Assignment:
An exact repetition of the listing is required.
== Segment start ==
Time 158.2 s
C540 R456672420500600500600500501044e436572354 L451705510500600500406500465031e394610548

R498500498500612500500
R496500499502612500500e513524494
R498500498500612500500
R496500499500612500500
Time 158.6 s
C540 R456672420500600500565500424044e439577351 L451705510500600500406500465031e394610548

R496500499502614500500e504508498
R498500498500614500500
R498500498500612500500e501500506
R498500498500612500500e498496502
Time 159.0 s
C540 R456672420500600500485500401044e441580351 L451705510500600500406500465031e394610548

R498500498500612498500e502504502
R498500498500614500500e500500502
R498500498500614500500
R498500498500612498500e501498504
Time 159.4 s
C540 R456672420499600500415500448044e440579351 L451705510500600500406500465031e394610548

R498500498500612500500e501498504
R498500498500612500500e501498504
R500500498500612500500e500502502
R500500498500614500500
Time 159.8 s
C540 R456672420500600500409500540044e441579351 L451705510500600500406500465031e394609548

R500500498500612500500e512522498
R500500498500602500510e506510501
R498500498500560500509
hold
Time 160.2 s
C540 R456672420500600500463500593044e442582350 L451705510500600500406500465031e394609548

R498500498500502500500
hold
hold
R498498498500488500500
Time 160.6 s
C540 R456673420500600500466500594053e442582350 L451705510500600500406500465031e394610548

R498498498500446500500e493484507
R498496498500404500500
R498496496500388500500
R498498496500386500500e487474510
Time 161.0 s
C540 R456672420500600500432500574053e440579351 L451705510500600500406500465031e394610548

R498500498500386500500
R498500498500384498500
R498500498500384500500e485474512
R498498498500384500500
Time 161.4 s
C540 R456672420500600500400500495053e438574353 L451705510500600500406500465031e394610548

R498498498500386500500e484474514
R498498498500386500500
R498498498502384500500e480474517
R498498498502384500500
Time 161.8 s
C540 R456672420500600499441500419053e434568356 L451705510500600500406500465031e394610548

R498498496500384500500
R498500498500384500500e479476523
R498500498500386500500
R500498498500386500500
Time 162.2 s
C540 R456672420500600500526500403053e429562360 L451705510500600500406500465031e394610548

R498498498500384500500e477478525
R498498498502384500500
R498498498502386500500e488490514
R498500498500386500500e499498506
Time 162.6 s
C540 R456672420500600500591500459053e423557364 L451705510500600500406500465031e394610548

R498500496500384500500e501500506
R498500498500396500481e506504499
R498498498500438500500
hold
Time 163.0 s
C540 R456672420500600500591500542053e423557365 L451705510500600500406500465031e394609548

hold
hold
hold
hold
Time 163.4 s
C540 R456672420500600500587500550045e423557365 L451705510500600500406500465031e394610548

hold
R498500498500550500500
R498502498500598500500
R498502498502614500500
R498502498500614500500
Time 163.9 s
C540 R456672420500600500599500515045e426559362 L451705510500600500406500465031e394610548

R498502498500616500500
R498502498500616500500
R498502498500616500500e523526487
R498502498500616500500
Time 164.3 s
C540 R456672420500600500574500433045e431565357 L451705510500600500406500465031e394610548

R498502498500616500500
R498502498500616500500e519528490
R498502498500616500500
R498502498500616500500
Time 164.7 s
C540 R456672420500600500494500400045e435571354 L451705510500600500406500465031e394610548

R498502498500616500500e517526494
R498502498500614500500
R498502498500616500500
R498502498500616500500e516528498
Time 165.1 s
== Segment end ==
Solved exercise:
Time 158.2 s
C540 R456672420500600500600500501044e436572354 L451705510500600500406500465031e394610548

R498500498500612500500
R496500499502612500500e513524494
R498500498500612500500
R496500499500612500500
Time 158.6 s
C540 R456672420500600500565500424044e439577351 L451705510500600500406500465031e394610548

R496500499502614500500e504508498
R498500498500614500500
R498500498500612500500e501500506
R498500498500612500500e498496502
Time 159.0 s
C540 R456672420500600500485500401044e441580351 L451705510500600500406500465031e394610548

R498500498500612498500e502504502
R498500498500614500500e500500502
R498500498500614500500
R498500498500612498500e501498504
Time 159.4 s
C540 R456672420499600500415500448044e440579351 L451705510500600500406500465031e394610548

R498500498500612500500e501498504
R498500498500612500500e501498504
R500500498500612500500e500502502
R500500498500614500500
Time 159.8 s
C540 R456672420500600500409500540044e441579351 L451705510500600500406500465031e394609548

R500500498500612500500e512522498
R500500498500602500510e506510501
R498500498500560500509
hold
Time 160.2 s
C540 R456672420500600500463500593044e442582350 L451705510500600500406500465031e394609548

R498500498500502500500
hold
hold
R498498498500488500500
Time 160.6 s
C540 R456673420500600500466500594053e442582350 L451705510500600500406500465031e394610548

R498498498500446500500e493484507
R498496498500404500500
R498496496500388500500
R498498496500386500500e487474510
Time 161.0 s
C540 R456672420500600500432500574053e440579351 L451705510500600500406500465031e394610548

R498500498500386500500
R498500498500384498500
R498500498500384500500e485474512
R498498498500384500500
Time 161.4 s
C540 R456672420500600500400500495053e438574353 L451705510500600500406500465031e394610548

R498498498500386500500e484474514
R498498498500386500500
R498498498502384500500e480474517
R498498498502384500500
Time 161.8 s
C540 R456672420500600499441500419053e434568356 L451705510500600500406500465031e394610548

R498498496500384500500
R498500498500384500500e479476523
R498500498500386500500
R500498498500386500500
Time 162.2 s
C540 R456672420500600500526500403053e429562360 L451705510500600500406500465031e394610548

R498498498500384500500e477478525
R498498498502384500500
R498498498502386500500e488490514
R498500498500386500500e499498506
Time 162.6 s
C540 R456672420500600500591500459053e423557364 L451705510500600500406500465031e394610548

R498500496500384500500e501500506
R498500498500396500481e506504499
R498498498500438500500
hold
Time 163.0 s
C540 R456672420500600500591500542053e423557365 L451705510500600500406500465031e394609548

hold
hold
hold
hold
Time 163.4 s
C540 R456672420500600500587500550045e423557365 L451705510500600500406500465031e394610548

hold
R498500498500550500500
R498502498500598500500
R498502498502614500500
R498502498500614500500
Time 163.9 s
C540 R456672420500600500599500515045e426559362 L451705510500600500406500465031e394610548

R498502498500616500500
R498502498500616500500
R498502498500616500500e523526487
R498502498500616500500
Time 164.3 s
C540 R456672420500600500574500433045e431565357 L451705510500600500406500465031e394610548

R498502498500616500500
R498502498500616500500e519528490
R498502498500616500500
R498502498500616500500
Time 164.7 s
C540 R456672420500600500494500400045e435571354 L451705510500600500406500465031e394610548

R498502498500616500500e517526494
R498502498500614500500
R498502498500616500500
R498502498500616500500e516528498
Time 165.1 s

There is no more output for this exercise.